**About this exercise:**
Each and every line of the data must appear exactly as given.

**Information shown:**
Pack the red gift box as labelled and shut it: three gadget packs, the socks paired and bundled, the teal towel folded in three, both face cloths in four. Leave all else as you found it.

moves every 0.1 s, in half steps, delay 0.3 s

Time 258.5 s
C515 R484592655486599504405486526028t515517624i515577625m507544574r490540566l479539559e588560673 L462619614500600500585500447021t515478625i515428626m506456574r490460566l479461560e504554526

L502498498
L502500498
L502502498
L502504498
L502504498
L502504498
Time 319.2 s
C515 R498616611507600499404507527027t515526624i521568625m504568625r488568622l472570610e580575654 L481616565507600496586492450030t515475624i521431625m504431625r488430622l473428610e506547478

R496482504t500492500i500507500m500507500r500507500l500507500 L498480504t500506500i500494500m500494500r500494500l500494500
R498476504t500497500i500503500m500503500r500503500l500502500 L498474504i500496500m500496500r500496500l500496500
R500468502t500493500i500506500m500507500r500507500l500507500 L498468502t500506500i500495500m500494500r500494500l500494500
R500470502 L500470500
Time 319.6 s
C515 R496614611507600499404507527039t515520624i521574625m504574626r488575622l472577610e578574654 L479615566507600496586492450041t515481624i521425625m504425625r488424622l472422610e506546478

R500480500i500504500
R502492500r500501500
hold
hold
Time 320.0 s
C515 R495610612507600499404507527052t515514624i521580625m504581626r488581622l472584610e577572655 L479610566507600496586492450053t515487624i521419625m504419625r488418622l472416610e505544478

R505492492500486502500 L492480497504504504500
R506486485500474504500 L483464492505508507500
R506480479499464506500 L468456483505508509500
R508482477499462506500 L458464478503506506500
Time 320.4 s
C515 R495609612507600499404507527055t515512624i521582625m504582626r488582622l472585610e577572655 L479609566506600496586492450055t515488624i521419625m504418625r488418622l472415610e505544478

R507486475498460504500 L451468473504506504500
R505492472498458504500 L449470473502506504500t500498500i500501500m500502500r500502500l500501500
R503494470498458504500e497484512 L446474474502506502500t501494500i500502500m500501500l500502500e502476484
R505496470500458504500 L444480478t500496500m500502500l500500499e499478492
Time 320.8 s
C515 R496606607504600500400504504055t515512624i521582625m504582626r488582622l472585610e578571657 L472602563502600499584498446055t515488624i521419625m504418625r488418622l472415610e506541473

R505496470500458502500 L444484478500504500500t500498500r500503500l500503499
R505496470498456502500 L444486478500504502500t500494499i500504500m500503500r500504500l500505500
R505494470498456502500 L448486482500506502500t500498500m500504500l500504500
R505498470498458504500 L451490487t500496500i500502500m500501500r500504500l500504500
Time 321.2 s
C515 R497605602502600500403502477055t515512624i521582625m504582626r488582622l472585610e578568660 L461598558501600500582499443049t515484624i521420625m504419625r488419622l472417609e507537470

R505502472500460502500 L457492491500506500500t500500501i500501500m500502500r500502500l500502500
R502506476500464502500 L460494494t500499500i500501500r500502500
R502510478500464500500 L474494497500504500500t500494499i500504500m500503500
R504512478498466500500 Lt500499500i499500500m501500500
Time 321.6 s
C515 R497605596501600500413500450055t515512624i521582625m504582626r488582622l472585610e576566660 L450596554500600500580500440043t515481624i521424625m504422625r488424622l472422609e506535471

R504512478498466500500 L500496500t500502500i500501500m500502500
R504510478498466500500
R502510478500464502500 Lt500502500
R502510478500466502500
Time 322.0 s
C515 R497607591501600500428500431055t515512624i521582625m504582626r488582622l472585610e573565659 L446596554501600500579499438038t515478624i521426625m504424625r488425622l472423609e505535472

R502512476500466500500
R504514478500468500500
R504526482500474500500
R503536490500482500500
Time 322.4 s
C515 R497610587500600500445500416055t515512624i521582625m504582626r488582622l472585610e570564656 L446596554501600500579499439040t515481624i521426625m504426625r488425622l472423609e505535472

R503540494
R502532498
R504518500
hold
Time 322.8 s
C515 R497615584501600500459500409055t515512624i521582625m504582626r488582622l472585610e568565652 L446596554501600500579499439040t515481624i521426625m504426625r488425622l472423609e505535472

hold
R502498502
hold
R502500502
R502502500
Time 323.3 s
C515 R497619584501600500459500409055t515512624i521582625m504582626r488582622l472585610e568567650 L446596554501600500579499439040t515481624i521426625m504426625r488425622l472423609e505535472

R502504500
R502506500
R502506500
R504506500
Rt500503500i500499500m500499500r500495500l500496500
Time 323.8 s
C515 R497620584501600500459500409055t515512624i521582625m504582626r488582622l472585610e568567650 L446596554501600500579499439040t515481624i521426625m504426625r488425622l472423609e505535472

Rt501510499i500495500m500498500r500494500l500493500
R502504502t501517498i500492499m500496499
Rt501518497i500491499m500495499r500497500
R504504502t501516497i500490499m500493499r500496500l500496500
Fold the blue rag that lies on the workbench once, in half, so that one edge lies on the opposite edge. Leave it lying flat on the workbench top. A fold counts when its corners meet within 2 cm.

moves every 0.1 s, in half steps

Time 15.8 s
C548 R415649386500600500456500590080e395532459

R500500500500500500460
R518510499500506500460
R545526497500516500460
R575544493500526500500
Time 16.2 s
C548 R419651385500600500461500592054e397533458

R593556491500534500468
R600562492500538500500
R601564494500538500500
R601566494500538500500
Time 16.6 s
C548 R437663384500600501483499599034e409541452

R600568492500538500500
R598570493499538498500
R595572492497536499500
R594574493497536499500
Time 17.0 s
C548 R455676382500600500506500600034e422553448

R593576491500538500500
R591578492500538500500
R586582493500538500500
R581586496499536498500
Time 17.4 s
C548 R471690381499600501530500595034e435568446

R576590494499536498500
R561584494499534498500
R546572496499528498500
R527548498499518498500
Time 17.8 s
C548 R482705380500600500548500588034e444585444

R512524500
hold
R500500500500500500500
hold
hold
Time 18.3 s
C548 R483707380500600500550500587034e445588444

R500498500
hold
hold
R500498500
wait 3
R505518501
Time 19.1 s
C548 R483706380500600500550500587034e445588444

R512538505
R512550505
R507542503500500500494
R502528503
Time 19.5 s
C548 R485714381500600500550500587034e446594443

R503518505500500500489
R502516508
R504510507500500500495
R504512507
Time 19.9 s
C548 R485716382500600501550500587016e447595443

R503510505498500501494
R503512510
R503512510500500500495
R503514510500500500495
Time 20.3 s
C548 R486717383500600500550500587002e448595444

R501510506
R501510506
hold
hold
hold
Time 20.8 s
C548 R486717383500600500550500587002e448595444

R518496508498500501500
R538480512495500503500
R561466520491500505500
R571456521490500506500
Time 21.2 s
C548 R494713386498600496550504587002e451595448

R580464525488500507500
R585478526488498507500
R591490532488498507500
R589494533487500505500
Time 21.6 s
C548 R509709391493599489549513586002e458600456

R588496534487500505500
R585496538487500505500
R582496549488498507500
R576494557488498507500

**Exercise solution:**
Pack the red gift box as labelled and shut it: three gadget packs, the socks paired and bundled, the teal towel folded in three, both face cloths in four. Leave all else as you found it.

moves every 0.1 s, in half steps, delay 0.3 s

Time 258.5 s
C515 R484592655486599504405486526028t515517624i515577625m507544574r490540566l479539559e588560673 L462619614500600500585500447021t515478625i515428626m506456574r490460566l479461560e504554526

L502498498
L502500498
L502502498
L502504498
L502504498
L502504498
Time 319.2 s
C515 R498616611507600499404507527027t515526624i521568625m504568625r488568622l472570610e580575654 L481616565507600496586492450030t515475624i521431625m504431625r488430622l473428610e506547478

R496482504t500492500i500507500m500507500r500507500l500507500 L498480504t500506500i500494500m500494500r500494500l500494500
R498476504t500497500i500503500m500503500r500503500l500502500 L498474504i500496500m500496500r500496500l500496500
R500468502t500493500i500506500m500507500r500507500l500507500 L498468502t500506500i500495500m500494500r500494500l500494500
R500470502 L500470500
Time 319.6 s
C515 R496614611507600499404507527039t515520624i521574625m504574626r488575622l472577610e578574654 L479615566507600496586492450041t515481624i521425625m504425625r488424622l472422610e506546478

R500480500i500504500
R502492500r500501500
hold
hold
Time 320.0 s
C515 R495610612507600499404507527052t515514624i521580625m504581626r488581622l472584610e577572655 L479610566507600496586492450053t515487624i521419625m504419625r488418622l472416610e505544478

R505492492500486502500 L492480497504504504500
R506486485500474504500 L483464492505508507500
R506480479499464506500 L468456483505508509500
R508482477499462506500 L458464478503506506500
Time 320.4 s
C515 R495609612507600499404507527055t515512624i521582625m504582626r488582622l472585610e577572655 L479609566506600496586492450055t515488624i521419625m504418625r488418622l472415610e505544478

R507486475498460504500 L451468473504506504500
R505492472498458504500 L449470473502506504500t500498500i500501500m500502500r500502500l500501500
R503494470498458504500e497484512 L446474474502506502500t501494500i500502500m500501500l500502500e502476484
R505496470500458504500 L444480478t500496500m500502500l500500499e499478492
Time 320.8 s
C515 R496606607504600500400504504055t515512624i521582625m504582626r488582622l472585610e578571657 L472602563502600499584498446055t515488624i521419625m504418625r488418622l472415610e506541473

R505496470500458502500 L444484478500504500500t500498500r500503500l500503499
R505496470498456502500 L444486478500504502500t500494499i500504500m500503500r500504500l500505500
R505494470498456502500 L448486482500506502500t500498500m500504500l500504500
R505498470498458504500 L451490487t500496500i500502500m500501500r500504500l500504500
Time 321.2 s
C515 R497605602502600500403502477055t515512624i521582625m504582626r488582622l472585610e578568660 L461598558501600500582499443049t515484624i521420625m504419625r488419622l472417609e507537470

R505502472500460502500 L457492491500506500500t500500501i500501500m500502500r500502500l500502500
R502506476500464502500 L460494494t500499500i500501500r500502500
R502510478500464500500 L474494497500504500500t500494499i500504500m500503500
R504512478498466500500 Lt500499500i499500500m501500500
Time 321.6 s
C515 R497605596501600500413500450055t515512624i521582625m504582626r488582622l472585610e576566660 L450596554500600500580500440043t515481624i521424625m504422625r488424622l472422609e506535471

R504512478498466500500 L500496500t500502500i500501500m500502500
R504510478498466500500
R502510478500464502500 Lt500502500
R502510478500466502500
Time 322.0 s
C515 R497607591501600500428500431055t515512624i521582625m504582626r488582622l472585610e573565659 L446596554501600500579499438038t515478624i521426625m504424625r488425622l472423609e505535472

R502512476500466500500
R504514478500468500500
R504526482500474500500
R503536490500482500500
Time 322.4 s
C515 R497610587500600500445500416055t515512624i521582625m504582626r488582622l472585610e570564656 L446596554501600500579499439040t515481624i521426625m504426625r488425622l472423609e505535472

R503540494
R502532498
R504518500
hold
Time 322.8 s
C515 R497615584501600500459500409055t515512624i521582625m504582626r488582622l472585610e568565652 L446596554501600500579499439040t515481624i521426625m504426625r488425622l472423609e505535472

hold
R502498502
hold
R502500502
R502502500
Time 323.3 s
C515 R497619584501600500459500409055t515512624i521582625m504582626r488582622l472585610e568567650 L446596554501600500579499439040t515481624i521426625m504426625r488425622l472423609e505535472

R502504500
R502506500
R502506500
R504506500
Rt500503500i500499500m500499500r500495500l500496500
Time 323.8 s
C515 R497620584501600500459500409055t515512624i521582625m504582626r488582622l472585610e568567650 L446596554501600500579499439040t515481624i521426625m504426625r488425622l472423609e505535472

Rt501510499i500495500m500498500r500494500l500493500
R502504502t501517498i500492499m500496499
Rt501518497i500491499m500495499r500497500
R504504502t501516497i500490499m500493499r500496500l500496500
Fold the blue rag that lies on the workbench once, in half, so that one edge lies on the opposite edge. Leave it lying flat on the workbench top. A fold counts when its corners meet within 2 cm.

moves every 0.1 s, in half steps

Time 15.8 s
C548 R415649386500600500456500590080e395532459

R500500500500500500460
R518510499500506500460
R545526497500516500460
R575544493500526500500
Time 16.2 s
C548 R419651385500600500461500592054e397533458

R593556491500534500468
R600562492500538500500
R601564494500538500500
R601566494500538500500
Time 16.6 s
C548 R437663384500600501483499599034e409541452

R600568492500538500500
R598570493499538498500
R595572492497536499500
R594574493497536499500
Time 17.0 s
C548 R455676382500600500506500600034e422553448

R593576491500538500500
R591578492500538500500
R586582493500538500500
R581586496499536498500
Time 17.4 s
C548 R471690381499600501530500595034e435568446

R576590494499536498500
R561584494499534498500
R546572496499528498500
R527548498499518498500
Time 17.8 s
C548 R482705380500600500548500588034e444585444

R512524500
hold
R500500500500500500500
hold
hold
Time 18.3 s
C548 R483707380500600500550500587034e445588444

R500498500
hold
hold
R500498500
wait 3
R505518501
Time 19.1 s
C548 R483706380500600500550500587034e445588444

R512538505
R512550505
R507542503500500500494
R502528503
Time 19.5 s
C548 R485714381500600500550500587034e446594443

R503518505500500500489
R502516508
R504510507500500500495
R504512507
Time 19.9 s
C548 R485716382500600501550500587016e447595443

R503510505498500501494
R503512510
R503512510500500500495
R503514510500500500495
Time 20.3 s
C548 R486717383500600500550500587002e448595444

R501510506
R501510506
hold
hold
hold
Time 20.8 s
C548 R486717383500600500550500587002e448595444

R518496508498500501500
R538480512495500503500
R561466520491500505500
R571456521490500506500
Time 21.2 s
C548 R494713386498600496550504587002e451595448

R580464525488500507500
R585478526488498507500
R591490532488498507500
R589494533487500505500
Time 21.6 s
C548 R509709391493599489549513586002e458600456

R588496534487500505500
R585496538487500505500
R582496549488498507500
R576494557488498507500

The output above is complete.